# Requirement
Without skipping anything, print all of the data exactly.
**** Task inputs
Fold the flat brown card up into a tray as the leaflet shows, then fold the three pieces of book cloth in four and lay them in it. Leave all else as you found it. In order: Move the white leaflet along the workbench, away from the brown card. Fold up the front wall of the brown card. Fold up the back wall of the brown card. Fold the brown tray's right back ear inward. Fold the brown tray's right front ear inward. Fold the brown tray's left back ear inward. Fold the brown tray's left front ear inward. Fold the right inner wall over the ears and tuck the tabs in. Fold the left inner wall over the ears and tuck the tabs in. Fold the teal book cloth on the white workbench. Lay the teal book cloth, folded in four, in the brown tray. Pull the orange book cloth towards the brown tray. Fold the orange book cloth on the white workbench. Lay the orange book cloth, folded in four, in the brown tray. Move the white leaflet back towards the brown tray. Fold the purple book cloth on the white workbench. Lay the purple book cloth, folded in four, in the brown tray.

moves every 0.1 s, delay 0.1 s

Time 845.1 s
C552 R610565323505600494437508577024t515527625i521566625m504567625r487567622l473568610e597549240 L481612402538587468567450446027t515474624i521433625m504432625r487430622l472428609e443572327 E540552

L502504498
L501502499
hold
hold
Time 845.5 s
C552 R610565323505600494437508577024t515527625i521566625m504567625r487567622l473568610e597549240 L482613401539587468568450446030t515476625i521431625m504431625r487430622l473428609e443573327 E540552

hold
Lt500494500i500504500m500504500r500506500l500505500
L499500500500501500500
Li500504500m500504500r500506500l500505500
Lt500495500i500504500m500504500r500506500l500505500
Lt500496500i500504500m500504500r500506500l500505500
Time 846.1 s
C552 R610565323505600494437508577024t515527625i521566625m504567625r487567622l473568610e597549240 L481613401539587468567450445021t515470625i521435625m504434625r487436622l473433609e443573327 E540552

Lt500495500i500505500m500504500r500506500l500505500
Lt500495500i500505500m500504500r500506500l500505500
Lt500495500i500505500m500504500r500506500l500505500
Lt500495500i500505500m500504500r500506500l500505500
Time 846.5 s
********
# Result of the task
Fold the flat brown card up into a tray as the leaflet shows, then fold the three pieces of book cloth in four and lay them in it. Leave all else as you found it. In order: Move the white leaflet along the workbench, away from the brown card. Fold up the front wall of the brown card. Fold up the back wall of the brown card. Fold the brown tray's right back ear inward. Fold the brown tray's right front ear inward. Fold the brown tray's left back ear inward. Fold the brown tray's left front ear inward. Fold the right inner wall over the ears and tuck the tabs in. Fold the left inner wall over the ears and tuck the tabs in. Fold the teal book cloth on the white workbench. Lay the teal book cloth, folded in four, in the brown tray. Pull the orange book cloth towards the brown tray. Fold the orange book cloth on the white workbench. Lay the orange book cloth, folded in four, in the brown tray. Move the white leaflet back towards the brown tray. Fold the purple book cloth on the white workbench. Lay the purple book cloth, folded in four, in the brown tray.

moves every 0.1 s, delay 0.1 s

Time 845.1 s
C552 R610565323505600494437508577024t515527625i521566625m504567625r487567622l473568610e597549240 L481612402538587468567450446027t515474624i521433625m504432625r487430622l472428609e443572327 E540552

L502504498
L501502499
hold
hold
Time 845.5 s
C552 R610565323505600494437508577024t515527625i521566625m504567625r487567622l473568610e597549240 L482613401539587468568450446030t515476625i521431625m504431625r487430622l473428609e443573327 E540552

hold
Lt500494500i500504500m500504500r500506500l500505500
L499500500500501500500
Li500504500m500504500r500506500l500505500
Lt500495500i500504500m500504500r500506500l500505500
Lt500496500i500504500m500504500r500506500l500505500
Time 846.1 s
C552 R610565323505600494437508577024t515527625i521566625m504567625r487567622l473568610e597549240 L481613401539587468567450445021t515470625i521435625m504434625r487436622l473433609e443573327 E540552

Lt500495500i500505500m500504500r500506500l500505500
Lt500495500i500505500m500504500r500506500l500505500
Lt500495500i500505500m500504500r500506500l500505500
Lt500495500i500505500m500504500r500506500l500505500
Time 846.5 s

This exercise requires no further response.